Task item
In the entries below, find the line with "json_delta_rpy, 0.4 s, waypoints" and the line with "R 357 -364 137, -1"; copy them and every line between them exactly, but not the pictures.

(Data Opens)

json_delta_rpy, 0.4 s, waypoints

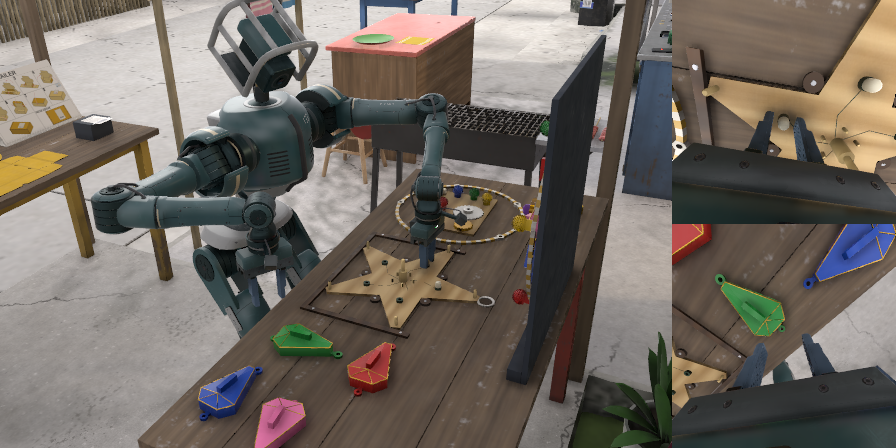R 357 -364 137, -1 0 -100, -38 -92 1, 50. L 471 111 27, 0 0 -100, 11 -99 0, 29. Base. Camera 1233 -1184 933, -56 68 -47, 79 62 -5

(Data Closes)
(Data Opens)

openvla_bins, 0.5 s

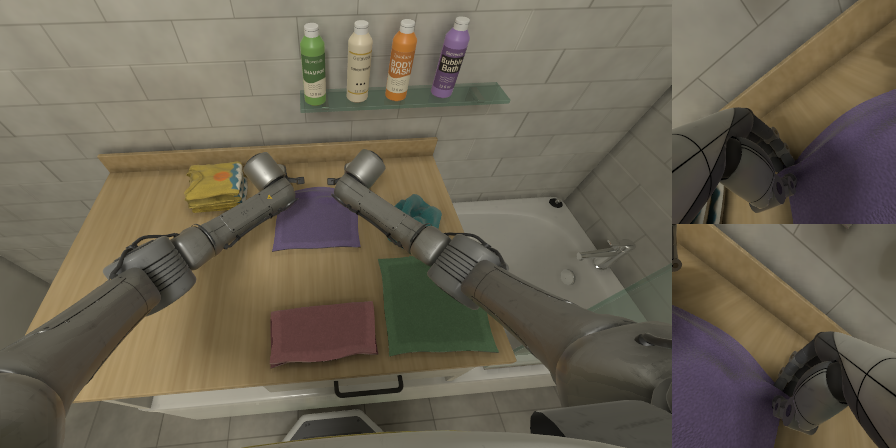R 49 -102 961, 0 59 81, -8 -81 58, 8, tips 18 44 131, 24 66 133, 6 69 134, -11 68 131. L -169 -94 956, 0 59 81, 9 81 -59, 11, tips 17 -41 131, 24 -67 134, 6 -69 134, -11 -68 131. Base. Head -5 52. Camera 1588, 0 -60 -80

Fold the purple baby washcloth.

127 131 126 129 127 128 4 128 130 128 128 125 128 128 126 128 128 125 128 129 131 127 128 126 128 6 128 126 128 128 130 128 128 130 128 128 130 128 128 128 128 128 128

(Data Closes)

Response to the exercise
json_delta_rpy, 0.4 s, waypoints

R 357 -364 137, -1 0 -100, -38 -92 1, 50. L 471 111 27, 0 0 -100, 11 -99 0, 29. Base. Camera 1233 -1184 933, -56 68 -47, 79 62 -5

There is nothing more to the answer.